Content based Weighted Consensus Summarization

Multi-document summarization has received a great deal of attention in the past couple of decades. Several approaches have been proposed, many of which perform equally well and it is becoming in- creasingly difficult to choose one particular system over another. An ensemble of such systems that is able to leverage the strengths of each individual systems can build a better and more robust summary. Despite this, few attempts have been made in this direction. In this paper, we describe a category of ensemble systems which use consensus between the candidate systems to build a better meta-summary.
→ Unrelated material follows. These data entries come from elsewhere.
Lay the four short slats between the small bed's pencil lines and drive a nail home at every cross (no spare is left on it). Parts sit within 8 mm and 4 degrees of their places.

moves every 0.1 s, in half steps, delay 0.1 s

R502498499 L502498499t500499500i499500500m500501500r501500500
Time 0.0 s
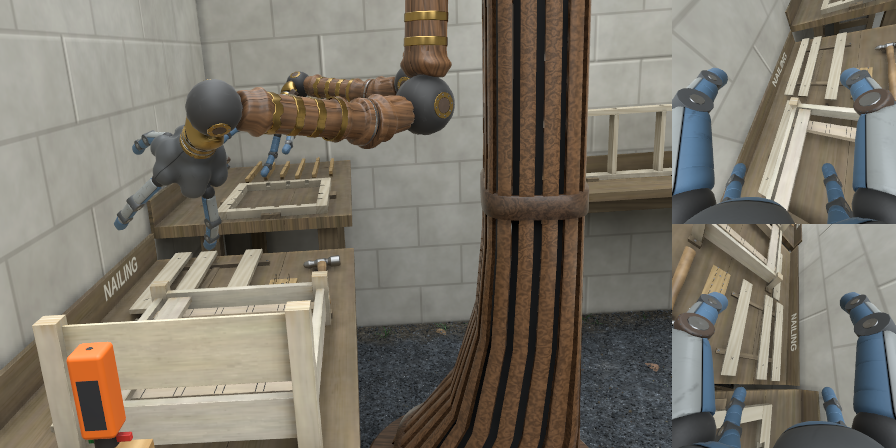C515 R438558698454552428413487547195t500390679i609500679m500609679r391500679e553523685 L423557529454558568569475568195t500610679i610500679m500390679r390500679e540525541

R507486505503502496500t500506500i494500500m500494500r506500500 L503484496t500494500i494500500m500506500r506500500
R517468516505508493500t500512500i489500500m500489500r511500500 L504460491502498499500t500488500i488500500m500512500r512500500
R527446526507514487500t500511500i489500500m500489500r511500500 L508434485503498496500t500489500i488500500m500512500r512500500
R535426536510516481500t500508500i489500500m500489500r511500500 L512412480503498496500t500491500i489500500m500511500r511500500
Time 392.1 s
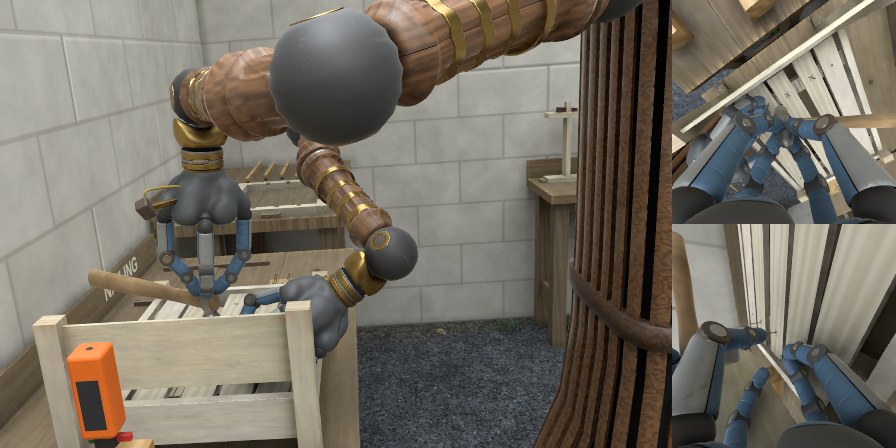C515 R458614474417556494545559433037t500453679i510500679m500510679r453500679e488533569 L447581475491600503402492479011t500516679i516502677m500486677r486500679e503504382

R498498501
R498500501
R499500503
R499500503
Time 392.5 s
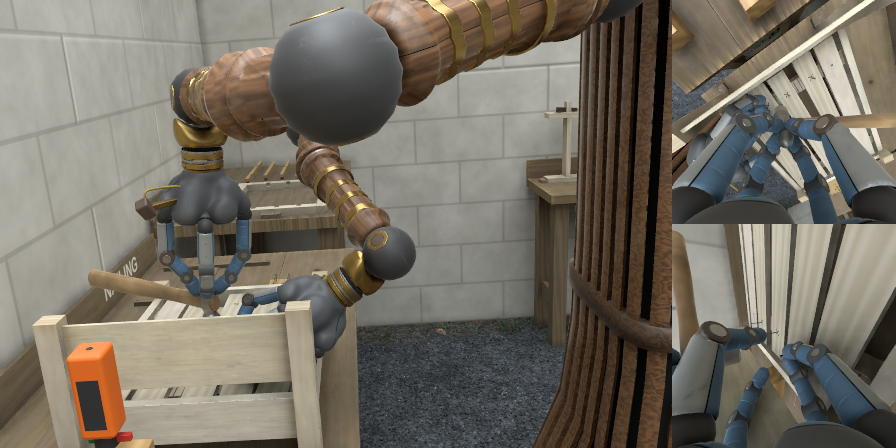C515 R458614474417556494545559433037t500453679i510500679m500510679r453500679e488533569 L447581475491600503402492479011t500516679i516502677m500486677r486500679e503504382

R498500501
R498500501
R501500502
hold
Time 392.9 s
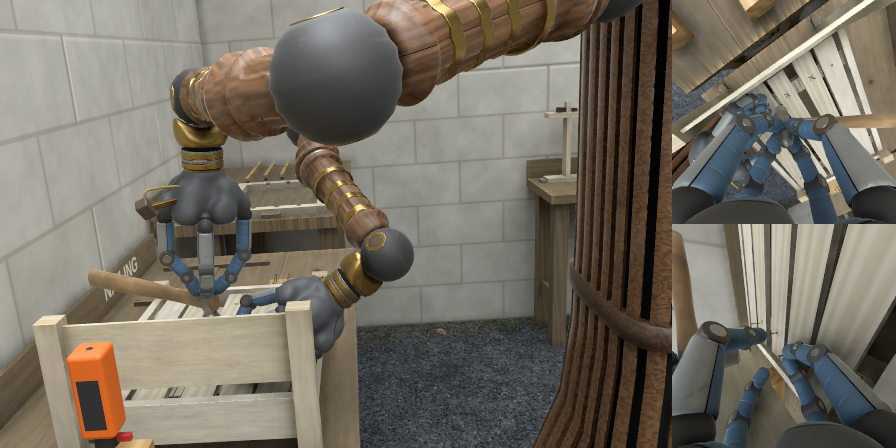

We highlight two major shortcomings of such systems: the inability to take into account relative performance of individual systems and overlooking content of candidate summaries in favour of the sentence rankings. We propose an alternate method, content-based weighted consensus summarization, which address these concerns. We use pseudo-relevant summaries to estimate the performance of individual candidate systems, and then use this information to generate a better aggregate ranking. Experiments on DUC 2003 and DUC 2004 datasets show that the proposed system outperforms existing consensus-based techniques by a large margin.